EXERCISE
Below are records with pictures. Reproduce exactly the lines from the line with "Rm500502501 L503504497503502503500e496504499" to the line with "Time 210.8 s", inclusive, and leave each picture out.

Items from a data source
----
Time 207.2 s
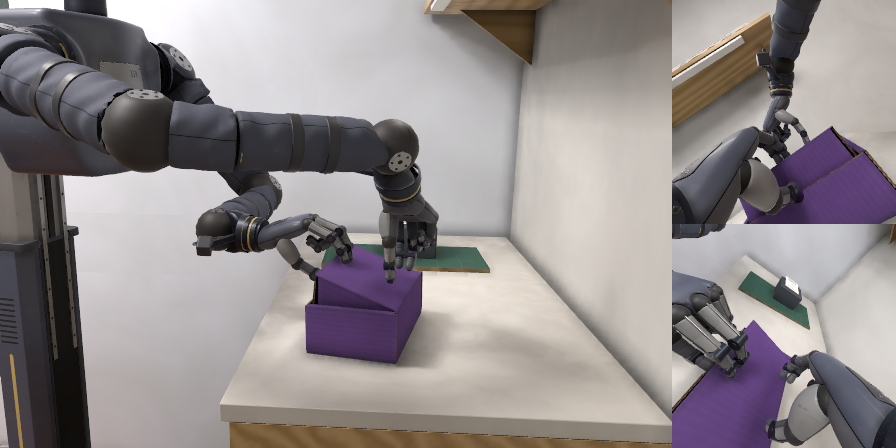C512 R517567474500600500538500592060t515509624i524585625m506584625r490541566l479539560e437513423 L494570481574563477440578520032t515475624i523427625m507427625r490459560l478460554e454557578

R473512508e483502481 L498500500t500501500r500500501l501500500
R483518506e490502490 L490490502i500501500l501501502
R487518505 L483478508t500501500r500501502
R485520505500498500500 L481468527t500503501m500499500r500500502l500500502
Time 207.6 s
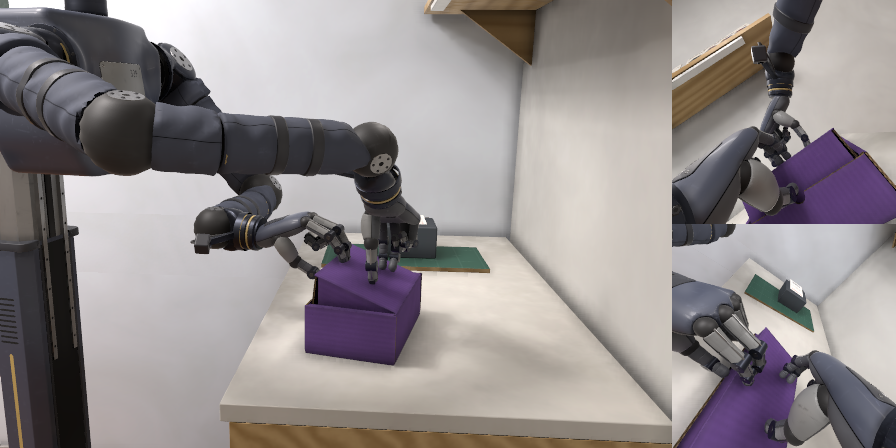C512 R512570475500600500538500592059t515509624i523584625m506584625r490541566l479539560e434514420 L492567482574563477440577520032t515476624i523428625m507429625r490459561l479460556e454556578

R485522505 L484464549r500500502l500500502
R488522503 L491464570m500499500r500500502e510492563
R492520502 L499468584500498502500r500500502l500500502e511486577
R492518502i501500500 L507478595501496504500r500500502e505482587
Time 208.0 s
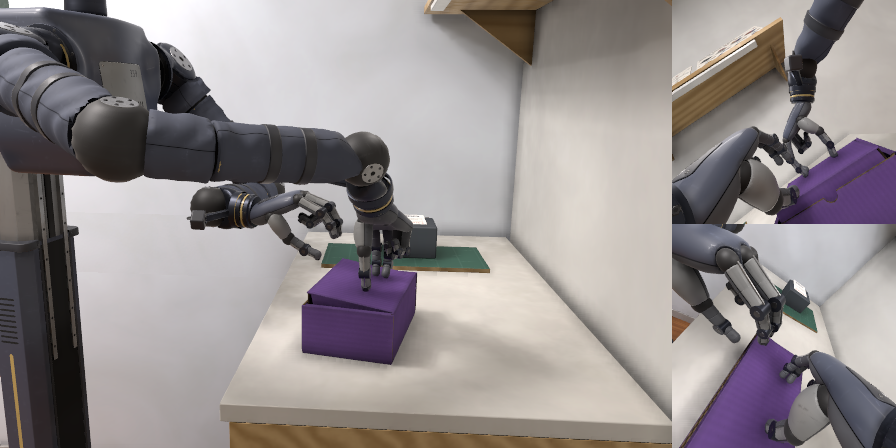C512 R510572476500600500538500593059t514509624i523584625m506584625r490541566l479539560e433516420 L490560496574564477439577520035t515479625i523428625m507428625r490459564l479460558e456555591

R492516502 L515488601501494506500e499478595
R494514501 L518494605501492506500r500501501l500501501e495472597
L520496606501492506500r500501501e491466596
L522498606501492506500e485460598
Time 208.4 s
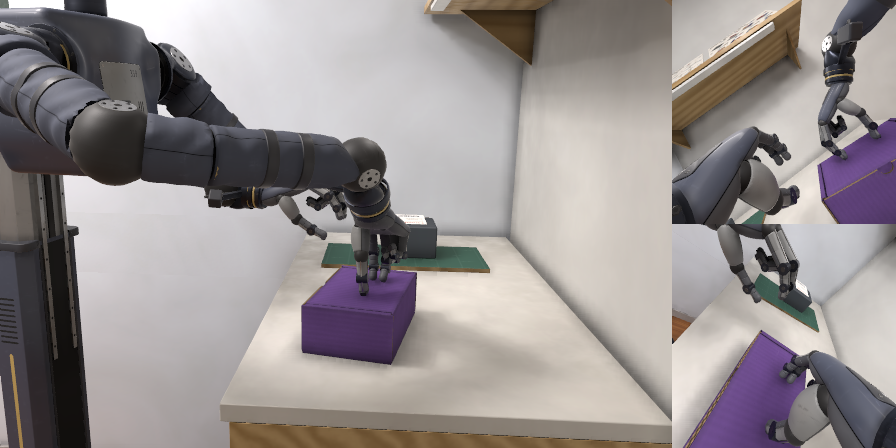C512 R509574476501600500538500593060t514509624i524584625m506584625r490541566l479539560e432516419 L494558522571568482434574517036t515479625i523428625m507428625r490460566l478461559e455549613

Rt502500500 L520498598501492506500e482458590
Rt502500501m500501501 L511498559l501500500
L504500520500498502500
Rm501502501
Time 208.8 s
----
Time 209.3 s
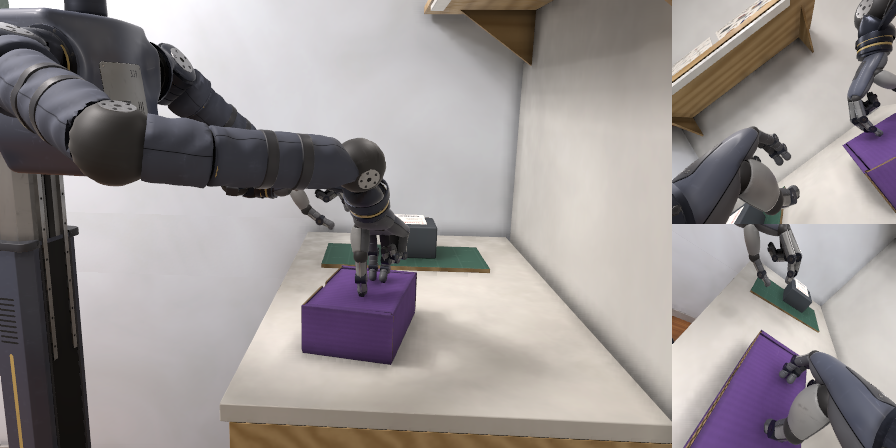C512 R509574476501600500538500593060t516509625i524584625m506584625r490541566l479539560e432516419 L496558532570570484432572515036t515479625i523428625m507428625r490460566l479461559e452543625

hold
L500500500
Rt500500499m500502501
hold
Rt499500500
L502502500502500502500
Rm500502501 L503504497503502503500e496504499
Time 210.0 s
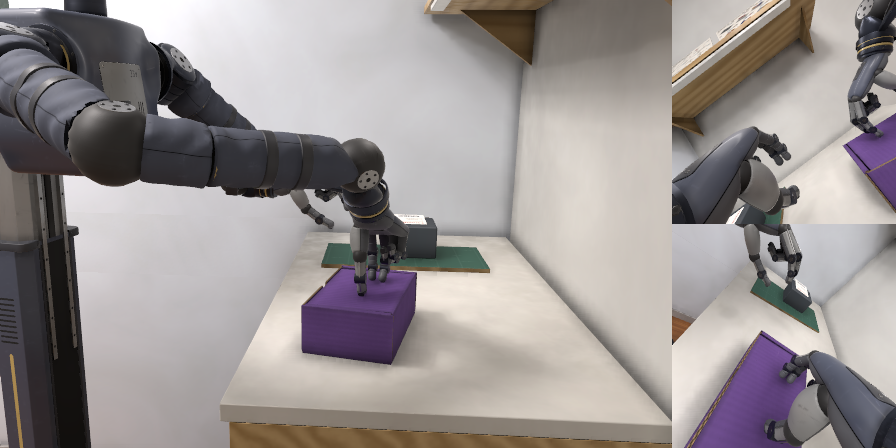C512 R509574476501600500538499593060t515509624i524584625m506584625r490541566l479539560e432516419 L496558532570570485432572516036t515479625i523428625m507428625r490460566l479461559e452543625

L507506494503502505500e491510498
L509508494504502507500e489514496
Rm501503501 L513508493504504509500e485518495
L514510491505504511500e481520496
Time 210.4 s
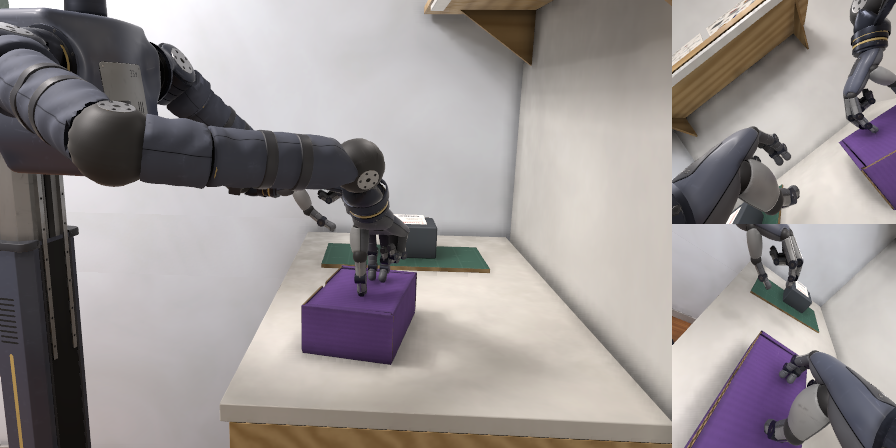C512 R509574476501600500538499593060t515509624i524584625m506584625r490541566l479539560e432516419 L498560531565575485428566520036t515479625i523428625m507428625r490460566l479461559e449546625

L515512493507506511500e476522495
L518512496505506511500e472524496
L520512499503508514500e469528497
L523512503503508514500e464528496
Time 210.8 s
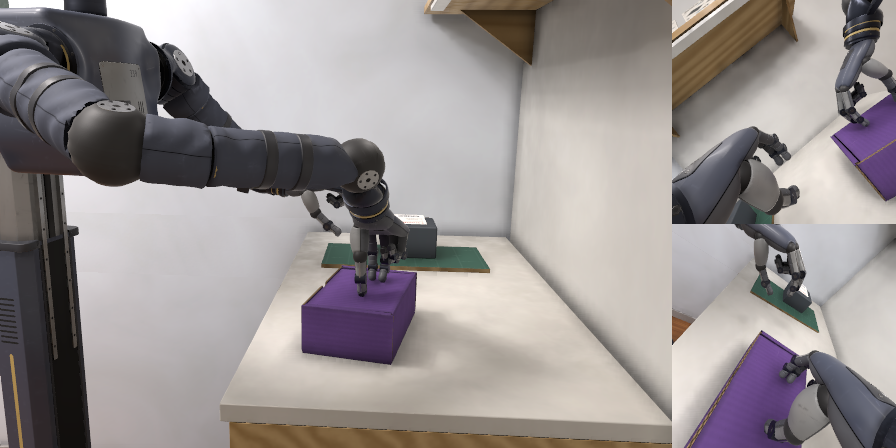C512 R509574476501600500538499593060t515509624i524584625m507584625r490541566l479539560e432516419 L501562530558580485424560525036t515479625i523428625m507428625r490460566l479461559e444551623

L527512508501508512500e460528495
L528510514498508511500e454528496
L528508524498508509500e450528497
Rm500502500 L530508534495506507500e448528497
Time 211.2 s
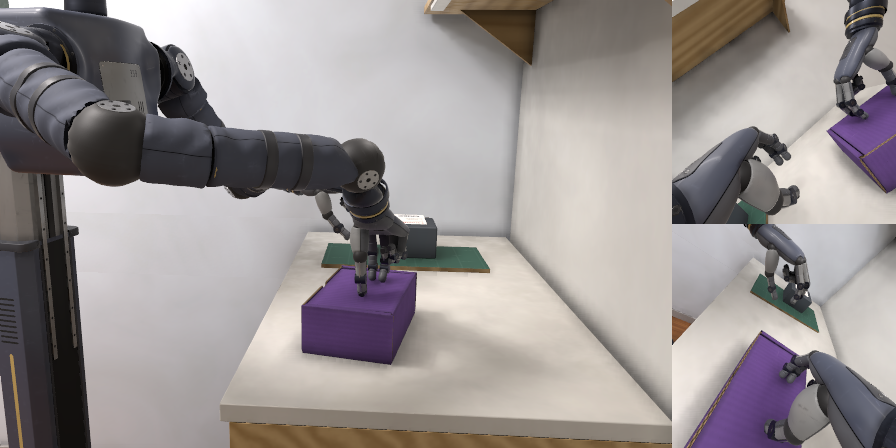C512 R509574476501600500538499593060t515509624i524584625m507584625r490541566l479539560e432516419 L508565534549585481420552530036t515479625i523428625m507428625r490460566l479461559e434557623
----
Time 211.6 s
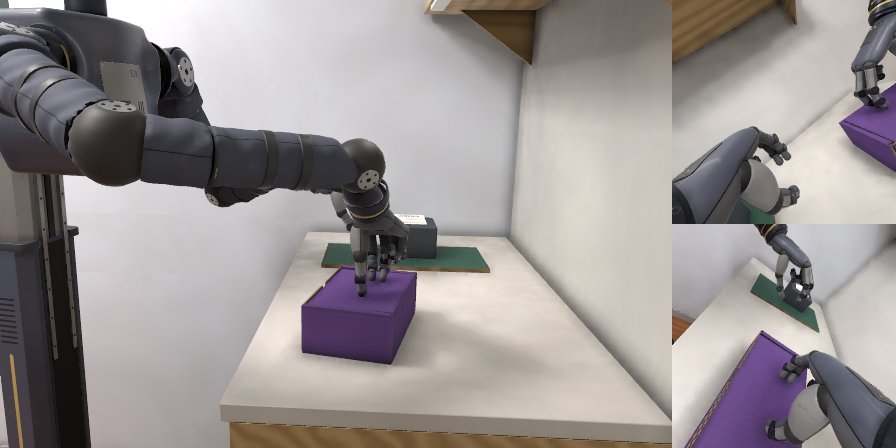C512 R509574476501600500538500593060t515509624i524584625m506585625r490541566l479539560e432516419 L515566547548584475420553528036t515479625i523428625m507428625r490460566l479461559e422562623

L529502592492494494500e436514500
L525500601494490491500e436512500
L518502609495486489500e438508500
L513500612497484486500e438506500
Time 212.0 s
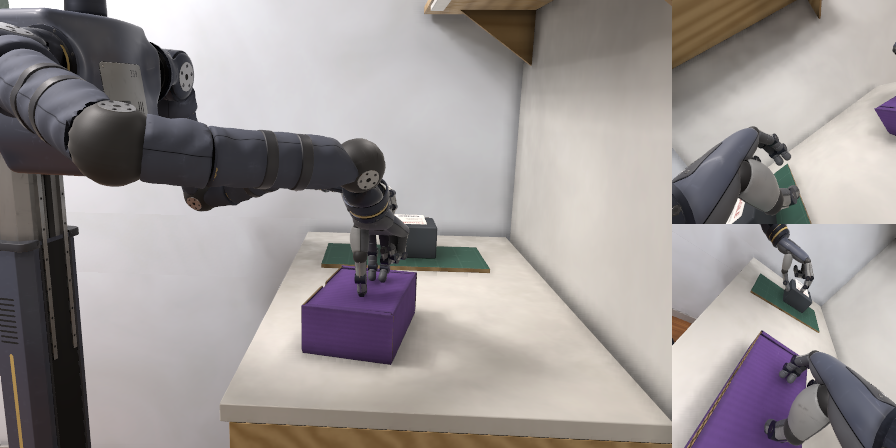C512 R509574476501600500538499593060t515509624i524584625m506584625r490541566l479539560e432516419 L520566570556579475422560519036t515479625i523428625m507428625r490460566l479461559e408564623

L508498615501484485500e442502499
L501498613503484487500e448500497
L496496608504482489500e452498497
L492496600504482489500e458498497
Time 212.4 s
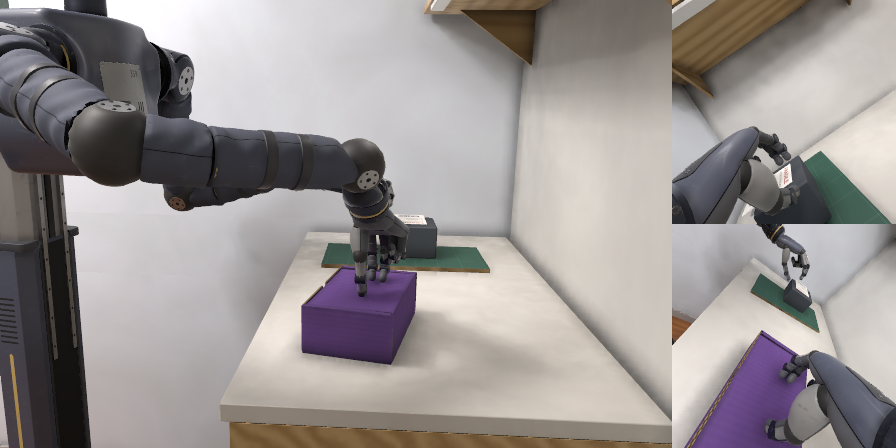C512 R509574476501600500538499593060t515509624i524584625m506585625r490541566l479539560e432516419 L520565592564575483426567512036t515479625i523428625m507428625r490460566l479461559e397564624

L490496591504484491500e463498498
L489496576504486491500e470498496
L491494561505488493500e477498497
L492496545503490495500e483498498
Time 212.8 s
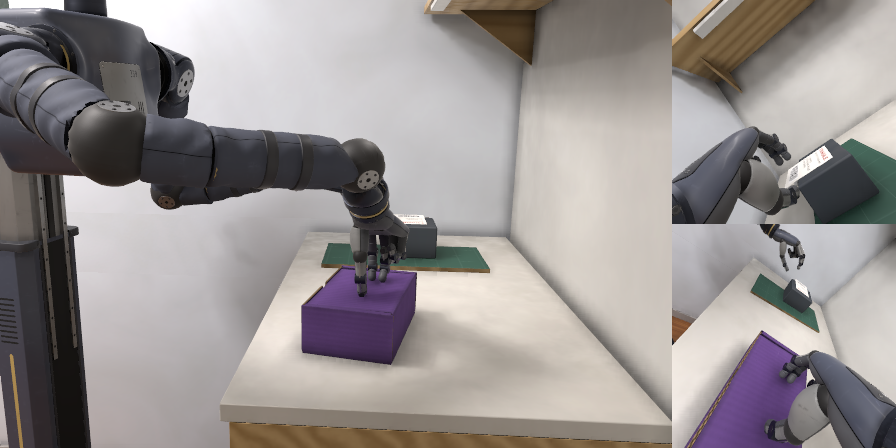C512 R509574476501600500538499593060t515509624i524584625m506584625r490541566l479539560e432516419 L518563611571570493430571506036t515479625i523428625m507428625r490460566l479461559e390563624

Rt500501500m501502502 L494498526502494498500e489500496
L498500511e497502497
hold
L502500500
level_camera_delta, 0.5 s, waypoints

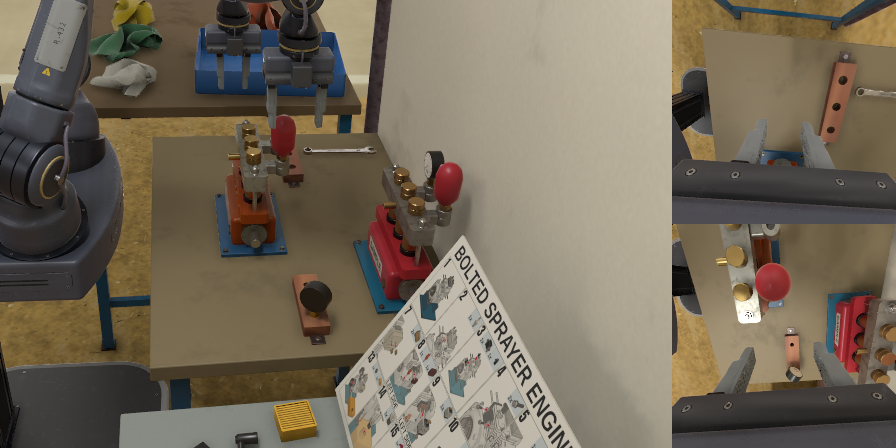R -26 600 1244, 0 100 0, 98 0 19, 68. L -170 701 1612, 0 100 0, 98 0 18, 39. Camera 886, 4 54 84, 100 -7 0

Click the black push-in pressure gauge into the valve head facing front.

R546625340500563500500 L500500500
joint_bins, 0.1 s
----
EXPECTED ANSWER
Rm500502501 L503504497503502503500e496504499
Time 210.0 s
C512 R509574476501600500538499593060t515509624i524584625m506584625r490541566l479539560e432516419 L496558532570570485432572516036t515479625i523428625m507428625r490460566l479461559e452543625

L507506494503502505500e491510498
L509508494504502507500e489514496
Rm501503501 L513508493504504509500e485518495
L514510491505504511500e481520496
Time 210.4 s
C512 R509574476501600500538499593060t515509624i524584625m506584625r490541566l479539560e432516419 L498560531565575485428566520036t515479625i523428625m507428625r490460566l479461559e449546625

L515512493507506511500e476522495
L518512496505506511500e472524496
L520512499503508514500e469528497
L523512503503508514500e464528496
Time 210.8 s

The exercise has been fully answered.